From Sodom, Gomorrah & Jones ...
Nostalgia, 1990
A
NEW DOCUMENTARY film, Berkeley
in the Sixties,
opened for one night only at the campus theater. CJ and Helen arrived
early, expecting a crowd, but found themselves taking seats in a
half-full movie house. Most of the audience were their colleagues at
the university.
The documentary affected CJ
strongly and early. He was not expecting this. On screen Joan Baez
was singing to a group gathered around her, many sitting on the
ground at a building on campus, Berkeley students who were part of
the Free Speech Movement in 1964, and as Baez sang, “all my
sorrows, soon forgotten,” students sang along, such expressions of
innocence and hope on their determined young faces, “all my
sorrows, soon forgotten” and Baez's angelic voice rising to heaven
itself, and CJ couldn't help himself, he started softly weeping.

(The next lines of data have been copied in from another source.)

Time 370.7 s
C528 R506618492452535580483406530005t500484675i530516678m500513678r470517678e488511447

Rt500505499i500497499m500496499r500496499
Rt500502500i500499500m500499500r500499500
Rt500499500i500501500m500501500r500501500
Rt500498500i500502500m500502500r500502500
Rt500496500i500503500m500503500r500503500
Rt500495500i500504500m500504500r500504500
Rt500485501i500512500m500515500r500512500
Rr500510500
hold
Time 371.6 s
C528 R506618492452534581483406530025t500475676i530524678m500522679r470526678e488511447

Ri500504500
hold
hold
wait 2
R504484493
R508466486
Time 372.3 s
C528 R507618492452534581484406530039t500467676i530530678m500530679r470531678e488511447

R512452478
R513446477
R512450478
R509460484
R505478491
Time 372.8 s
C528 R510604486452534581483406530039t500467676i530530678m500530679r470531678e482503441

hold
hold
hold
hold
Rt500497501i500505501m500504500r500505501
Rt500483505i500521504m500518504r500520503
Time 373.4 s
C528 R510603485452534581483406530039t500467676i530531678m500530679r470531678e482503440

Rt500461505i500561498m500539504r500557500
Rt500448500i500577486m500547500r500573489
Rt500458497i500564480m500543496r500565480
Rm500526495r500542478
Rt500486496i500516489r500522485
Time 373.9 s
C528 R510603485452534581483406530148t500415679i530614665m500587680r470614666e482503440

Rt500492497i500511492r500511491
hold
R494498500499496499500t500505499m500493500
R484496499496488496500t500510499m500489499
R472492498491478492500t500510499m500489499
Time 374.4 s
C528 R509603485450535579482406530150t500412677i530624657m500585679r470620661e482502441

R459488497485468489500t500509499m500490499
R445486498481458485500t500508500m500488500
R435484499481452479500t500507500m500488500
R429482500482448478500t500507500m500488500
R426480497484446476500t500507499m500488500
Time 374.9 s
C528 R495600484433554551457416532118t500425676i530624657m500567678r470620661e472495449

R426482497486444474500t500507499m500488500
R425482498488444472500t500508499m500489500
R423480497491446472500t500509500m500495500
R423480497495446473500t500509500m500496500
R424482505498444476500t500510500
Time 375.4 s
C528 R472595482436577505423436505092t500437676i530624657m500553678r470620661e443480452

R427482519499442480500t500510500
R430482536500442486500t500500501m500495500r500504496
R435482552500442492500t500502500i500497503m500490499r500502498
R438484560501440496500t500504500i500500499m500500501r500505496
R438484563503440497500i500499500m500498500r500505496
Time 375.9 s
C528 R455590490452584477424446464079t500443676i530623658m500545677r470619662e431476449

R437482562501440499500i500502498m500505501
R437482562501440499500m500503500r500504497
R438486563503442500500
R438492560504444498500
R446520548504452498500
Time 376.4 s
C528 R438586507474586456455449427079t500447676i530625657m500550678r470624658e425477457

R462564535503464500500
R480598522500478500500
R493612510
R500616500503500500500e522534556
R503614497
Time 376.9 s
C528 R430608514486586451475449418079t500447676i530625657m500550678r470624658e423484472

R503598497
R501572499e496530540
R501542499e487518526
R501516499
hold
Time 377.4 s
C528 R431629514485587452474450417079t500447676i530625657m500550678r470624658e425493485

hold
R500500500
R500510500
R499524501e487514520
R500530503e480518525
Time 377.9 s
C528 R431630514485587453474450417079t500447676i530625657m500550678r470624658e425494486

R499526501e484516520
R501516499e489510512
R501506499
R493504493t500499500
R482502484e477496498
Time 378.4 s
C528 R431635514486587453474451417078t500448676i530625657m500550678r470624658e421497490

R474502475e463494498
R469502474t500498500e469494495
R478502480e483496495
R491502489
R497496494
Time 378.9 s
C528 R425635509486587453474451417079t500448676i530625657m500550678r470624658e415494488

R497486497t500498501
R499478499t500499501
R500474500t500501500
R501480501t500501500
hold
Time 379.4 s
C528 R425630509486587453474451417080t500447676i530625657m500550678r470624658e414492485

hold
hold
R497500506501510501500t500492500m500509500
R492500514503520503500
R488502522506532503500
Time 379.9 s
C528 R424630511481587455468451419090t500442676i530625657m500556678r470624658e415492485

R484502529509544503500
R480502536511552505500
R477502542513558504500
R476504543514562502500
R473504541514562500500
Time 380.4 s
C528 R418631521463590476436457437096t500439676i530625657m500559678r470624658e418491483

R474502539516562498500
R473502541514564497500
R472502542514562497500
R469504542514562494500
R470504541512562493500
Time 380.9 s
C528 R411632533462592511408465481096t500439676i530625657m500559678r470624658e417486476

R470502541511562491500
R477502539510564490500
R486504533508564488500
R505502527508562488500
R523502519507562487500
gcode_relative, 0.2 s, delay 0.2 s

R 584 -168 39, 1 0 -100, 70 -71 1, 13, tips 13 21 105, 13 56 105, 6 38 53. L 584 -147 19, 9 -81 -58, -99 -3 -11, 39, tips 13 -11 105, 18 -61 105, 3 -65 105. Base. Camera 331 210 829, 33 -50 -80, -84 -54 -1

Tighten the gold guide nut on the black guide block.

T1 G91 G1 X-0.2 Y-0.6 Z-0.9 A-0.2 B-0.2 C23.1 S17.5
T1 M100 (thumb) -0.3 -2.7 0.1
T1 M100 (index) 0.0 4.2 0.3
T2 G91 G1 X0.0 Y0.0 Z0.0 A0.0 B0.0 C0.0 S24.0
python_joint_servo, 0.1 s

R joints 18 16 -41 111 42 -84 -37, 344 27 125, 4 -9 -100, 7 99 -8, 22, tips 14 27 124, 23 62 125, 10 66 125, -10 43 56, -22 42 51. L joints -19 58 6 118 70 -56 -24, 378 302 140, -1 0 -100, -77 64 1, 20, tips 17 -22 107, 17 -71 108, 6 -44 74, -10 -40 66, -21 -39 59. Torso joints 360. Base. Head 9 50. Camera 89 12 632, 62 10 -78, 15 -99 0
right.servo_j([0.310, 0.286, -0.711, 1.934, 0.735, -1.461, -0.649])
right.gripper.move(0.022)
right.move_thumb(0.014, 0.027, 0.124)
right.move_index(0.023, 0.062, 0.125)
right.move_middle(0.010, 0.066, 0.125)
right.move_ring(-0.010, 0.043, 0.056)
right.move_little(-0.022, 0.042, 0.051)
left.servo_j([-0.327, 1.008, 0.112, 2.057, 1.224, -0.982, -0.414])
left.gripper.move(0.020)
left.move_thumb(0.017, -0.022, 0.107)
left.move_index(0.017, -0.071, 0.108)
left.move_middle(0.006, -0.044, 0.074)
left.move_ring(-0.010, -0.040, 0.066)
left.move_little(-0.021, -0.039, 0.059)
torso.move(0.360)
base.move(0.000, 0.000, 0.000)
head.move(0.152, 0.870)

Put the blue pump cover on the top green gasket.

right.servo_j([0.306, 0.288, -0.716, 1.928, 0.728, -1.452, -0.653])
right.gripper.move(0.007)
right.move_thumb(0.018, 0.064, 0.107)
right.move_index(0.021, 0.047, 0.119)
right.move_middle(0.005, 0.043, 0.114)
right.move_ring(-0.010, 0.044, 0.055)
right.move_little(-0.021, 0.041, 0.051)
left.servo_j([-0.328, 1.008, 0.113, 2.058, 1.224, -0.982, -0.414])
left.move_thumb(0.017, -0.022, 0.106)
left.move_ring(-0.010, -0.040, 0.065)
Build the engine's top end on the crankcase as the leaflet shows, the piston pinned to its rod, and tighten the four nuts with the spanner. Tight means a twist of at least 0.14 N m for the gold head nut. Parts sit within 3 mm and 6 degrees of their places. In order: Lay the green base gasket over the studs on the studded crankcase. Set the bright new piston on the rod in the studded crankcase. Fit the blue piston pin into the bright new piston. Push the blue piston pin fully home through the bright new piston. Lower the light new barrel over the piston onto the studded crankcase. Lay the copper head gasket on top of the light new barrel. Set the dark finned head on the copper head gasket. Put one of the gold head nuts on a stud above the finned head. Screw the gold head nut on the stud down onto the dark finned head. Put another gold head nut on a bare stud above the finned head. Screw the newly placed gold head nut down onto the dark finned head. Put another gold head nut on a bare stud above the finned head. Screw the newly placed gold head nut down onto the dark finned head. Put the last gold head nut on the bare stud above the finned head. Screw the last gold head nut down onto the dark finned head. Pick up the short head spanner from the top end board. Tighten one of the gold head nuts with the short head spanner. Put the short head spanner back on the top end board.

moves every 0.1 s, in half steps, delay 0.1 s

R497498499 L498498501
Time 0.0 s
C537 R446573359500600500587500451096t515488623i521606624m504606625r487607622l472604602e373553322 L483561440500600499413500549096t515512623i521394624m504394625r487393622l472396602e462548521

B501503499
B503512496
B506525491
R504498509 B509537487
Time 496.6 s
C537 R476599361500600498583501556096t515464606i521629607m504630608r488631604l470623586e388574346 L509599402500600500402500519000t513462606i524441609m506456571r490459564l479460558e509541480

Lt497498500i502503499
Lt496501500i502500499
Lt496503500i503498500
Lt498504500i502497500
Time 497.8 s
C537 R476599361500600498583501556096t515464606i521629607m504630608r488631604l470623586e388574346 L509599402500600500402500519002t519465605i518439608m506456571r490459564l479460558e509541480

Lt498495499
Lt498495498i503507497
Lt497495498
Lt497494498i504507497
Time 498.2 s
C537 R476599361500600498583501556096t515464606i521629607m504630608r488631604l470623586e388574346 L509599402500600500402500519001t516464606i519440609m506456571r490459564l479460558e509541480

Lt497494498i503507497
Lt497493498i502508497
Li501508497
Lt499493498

Helen leaned close and whispered,
“Are you all right?”
All my sorrows, soon forgotten.
CJ excused himself and went to the
men's room. Looking in the mirror, he experienced a moment of shock
when he saw himself as an old man, not all that far away now. His
best years were behind him.
When he returned to his seat,
Helen took his hand and kissed him on the cheek. They watched the
rest of the film in silence.
In the lobby after the film, they
ran into George and Mary, colleagues in history.
“Boy,
that brought back memories,” said George. “Those were the days,
hey?”
Mary added, “Would you like to
join us for a drink?”
“I'm
under the weather,” CJ said quickly.
Helen drove home. Before they
arrived, CJ said, “It was a good film. It captured the moment
pretty accurately.”
“I
thought so.”
That
was the end of their discussion of Berkeley
in the Sixties.
A
few years later CJ was renting a video cassette when he ran across
Berkeley
in the Sixties
on the shelf. In a yellow circle on the box cover was a blurb from
the New York Times: “A potent blast from the past!”
“Jesus
Christ,” CJ muttered under his breath. The sixties had joined the
ranks of panty raids and eating goldfish.